Almost nothing–but enough. To a man who had played blindfold baseball, it was plenty. He knew that someone not ten paces behind him had thrown something heavy, and he knew its exact trajectory to within a thousandth of a millimeter, and he knew exactly how to move his head to avoid the missile.

He moved it, at the same time jerking his body to one side. It had only been a guess–but what more did a Guesser need?

From the first hint of warning to the beginning of the dodging motion, less than half a second had passed.

He started to spin around as the heavy object went by him, but another warning yelped in his mind. He twisted a little, but it was too late.

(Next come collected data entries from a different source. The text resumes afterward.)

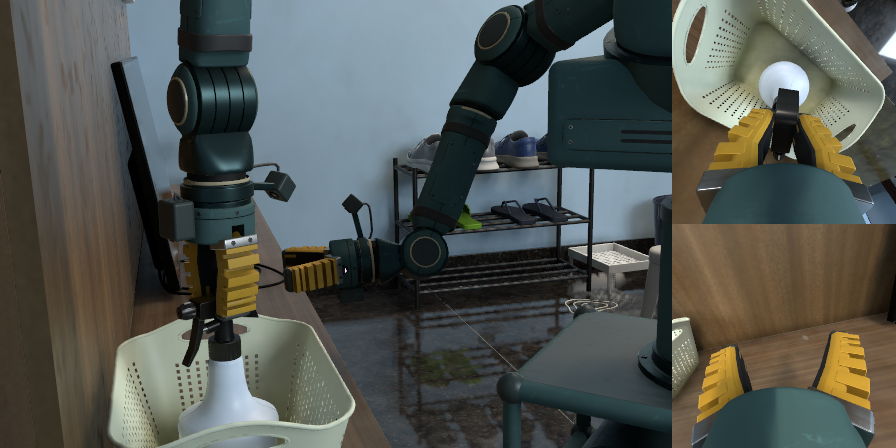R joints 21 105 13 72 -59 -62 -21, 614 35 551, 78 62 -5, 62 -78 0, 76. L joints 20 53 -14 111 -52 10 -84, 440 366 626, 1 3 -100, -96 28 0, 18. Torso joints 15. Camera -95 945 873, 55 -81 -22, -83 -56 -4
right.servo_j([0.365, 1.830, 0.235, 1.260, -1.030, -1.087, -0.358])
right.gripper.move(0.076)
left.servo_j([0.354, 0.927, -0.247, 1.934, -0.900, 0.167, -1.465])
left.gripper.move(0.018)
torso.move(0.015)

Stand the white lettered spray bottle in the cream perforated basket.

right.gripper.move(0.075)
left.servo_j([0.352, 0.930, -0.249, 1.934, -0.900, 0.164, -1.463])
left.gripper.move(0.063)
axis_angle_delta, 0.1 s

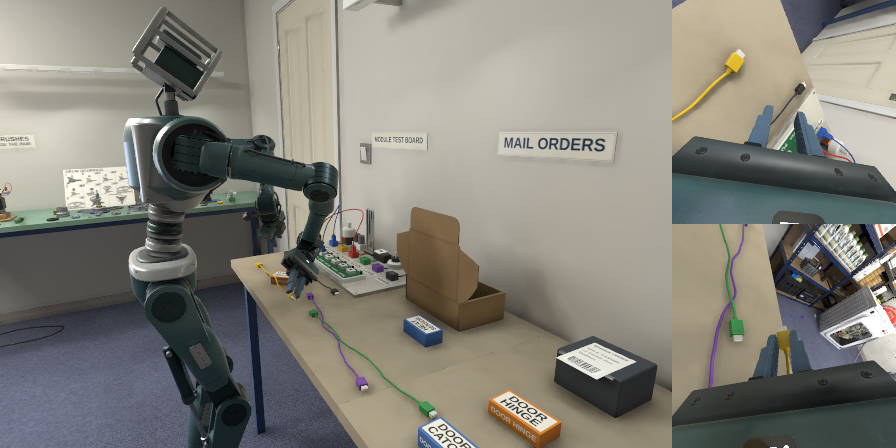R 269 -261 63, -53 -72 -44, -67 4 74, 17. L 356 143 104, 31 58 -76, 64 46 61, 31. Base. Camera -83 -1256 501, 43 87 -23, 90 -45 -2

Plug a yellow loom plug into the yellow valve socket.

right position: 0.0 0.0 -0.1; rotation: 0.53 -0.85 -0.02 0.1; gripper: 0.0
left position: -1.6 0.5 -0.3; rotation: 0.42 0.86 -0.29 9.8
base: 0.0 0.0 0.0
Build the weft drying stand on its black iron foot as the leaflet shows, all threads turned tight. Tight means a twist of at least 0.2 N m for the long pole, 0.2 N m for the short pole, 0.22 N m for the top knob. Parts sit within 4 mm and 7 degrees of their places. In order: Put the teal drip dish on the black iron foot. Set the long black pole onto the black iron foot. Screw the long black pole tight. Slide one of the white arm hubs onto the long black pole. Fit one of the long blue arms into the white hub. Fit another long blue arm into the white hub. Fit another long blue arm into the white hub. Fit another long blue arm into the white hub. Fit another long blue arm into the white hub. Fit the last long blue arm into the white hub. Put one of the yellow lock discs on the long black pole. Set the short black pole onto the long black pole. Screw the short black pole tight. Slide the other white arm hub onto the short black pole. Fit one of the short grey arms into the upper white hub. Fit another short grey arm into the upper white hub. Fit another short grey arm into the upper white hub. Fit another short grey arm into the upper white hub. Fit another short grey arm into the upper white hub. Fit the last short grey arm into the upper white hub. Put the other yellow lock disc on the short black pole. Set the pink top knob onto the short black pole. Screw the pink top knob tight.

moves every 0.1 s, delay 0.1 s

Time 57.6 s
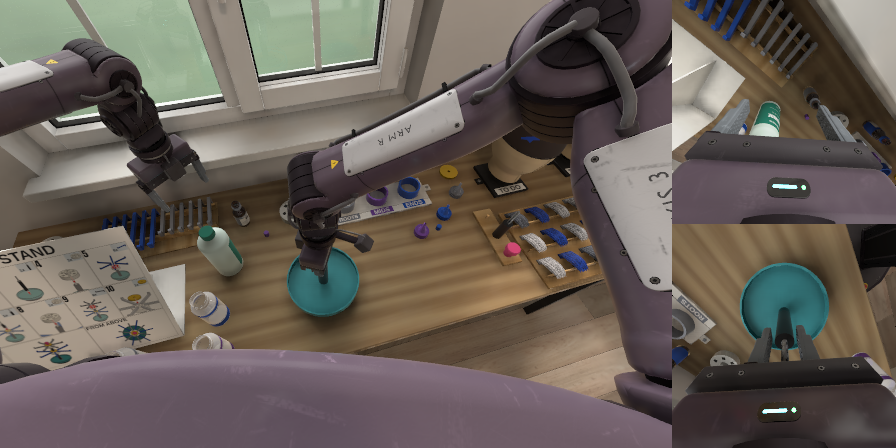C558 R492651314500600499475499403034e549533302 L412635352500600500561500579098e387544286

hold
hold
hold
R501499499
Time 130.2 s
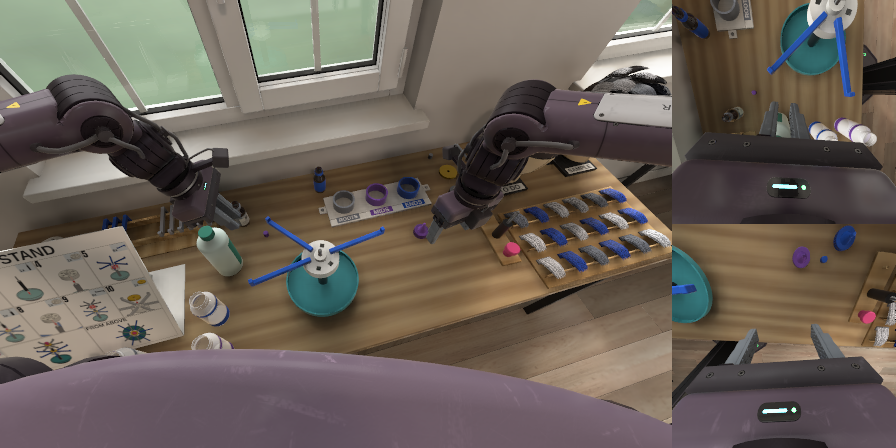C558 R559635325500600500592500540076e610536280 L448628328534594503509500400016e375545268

Something burned horribly through his body, like a thousand million acid-tipped, white-hot needles jabbing through skin and flesh and sinking into the bone. He couldn’t even scream.

He blacked out as if he’d been a computer suddenly deprived of power.

II

Of course, came the thought, a very good way to put out a fire is to pour cold water on it. That’s a very good idea.

At least, it had put out the fire.

Fire? What fire? The fire in his body, the scalding heat that had been quenched by the cold water.

Slowly, as though it were being turned on through a sluggishly turning rheostat, consciousness came back to The Guesser.

He began to recognize the sensations in his body. There was a general, all-over dull ache, punctuated here and there by sharper aches. There was the dampness and the chill. And there was the queer, gnawing feeling in the pit of his stomach.

At first, he did not think of how he had gotten where he was, nor did he even wonder about his surroundings. There seemed merely to be an absolute urgency to get out of wherever he was and, at the same time, an utter inability to do so. He tried to move, to shift position, but his muscles seemed so terribly tired that flexing them was a high-magnitude effort.